Победа популистов в Италии — это фундаментальное событие, которое показывает не только частный случай возможности объединения правых и левых популистов, но и новую политологическую картину на Западе.
Со времен французской революции в европейском обществе установилось деление на правых и левых. Однако, как говорил писатель Жорж Бернанос, левой и правой бывает только буржуазия. Народ — ни левый, ни правый.
То, что это деление на правых и левых является искусственной конструкцией, выпадало из поля зрения. Правые обычно выступали за традиционные ценности (семья, религия, традидия), а с другой стороны — за свободный рынок, ограничение вмешательства государства в экономику. Левые, как правило, выступают за прогресс и развитие, за отказ от морали, свержение Церкви, и одновременно за социальную справедливость (welfare state) и усиление роли государства в этом вопросе.

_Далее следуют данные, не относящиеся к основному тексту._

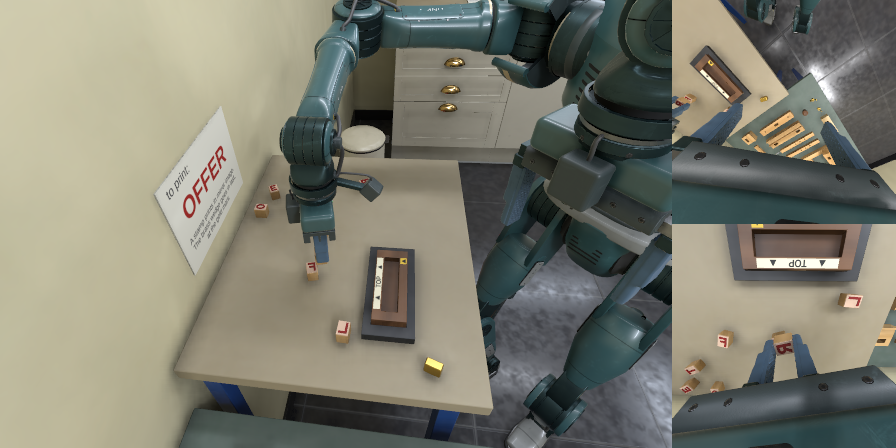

Пока политическое общество было разделено надвое, вся политика сводилась к одному: кто победит, правые или левые? Это происходило до момента, пока между правыми и левыми на уровне мировой элиты не был достигнут консенсус, и тогда началась доминация чистого либерализма. Это ни правая, ни левая модель — от правых либерализм берет экономику, от левых — прогрессивные «ценности». Либеральные элиты, которые сложились в 1980-х на Западе, перестали быть правыми или левыми — они стали сочетать правую экономику и левую политику. В то же время они маргинализировали другие силы — правых стали представлять как фашистов, а левых как экстремистов. Политкорректными отныне стали право-левые либералы (Джордж Сорос, «Открытое общество», Хиллари Клинтон — то, что Трамп называет «болотом»).
Либералы преуспели в демонизации правых и левых, соответствующие партийные структуры тоже рухнули — не осталось ни денег, ни трибуны, конформисты от правых стали интегрироваться в правый либерализм, а левые (особенно западные троцкисты, Бернар Анри-Леви) отказались от социальной справедливости и приняли рыночную систему.
Но народ-то остался — тот, что выбирает семью и традицию, а также социальную справедливость. Народ и его политическая форма самоорганизации стали называться популистами (в зависимости от акцента правые или левые). Они не следуют либеральному догмату — они опираются на то, чего хотят обычные люди.
В Италии правые популисты (Сальвини) и левые популисты (ди Майо) не просто взяли большинство голосов, но еще и сумели договориться между собой и создать общее правительство. Сам прецедент потрясающий, и он демонстрирует новую политику. Это не правые против левых, а правые и левые популисты против «правых» и «левых» элит, сторонников либерализма. Когда они объединились, они показали возможное будущее Европы, мира.
Мы вступили в эпоху новой политики, когда вопрос ставится иначе: ты с народом или с элитами? Ты с народом или с либеральной глобалистской верхушкой? Тогда заведомо антифашизм и антикоммунизм надо отбросить как инструмент либеральной элиты, который нужен, чтобы разделить и натравить друг на друга левых и правых. Альянс левых постмодернистов с капиталистами и есть общий враг всех народов.
Необходимо, ориентируясь на гениальный опыт Италии, двигаться дальше. Это не просто прагматический альянс политических сил — в Италии произошло нечто необратимое, начало новой эпохи. Люди, которые сегодня являются антикоммунистами и антифашистами, являются проводниками либеральной стратегии, разделяющей нас в этой борьбе.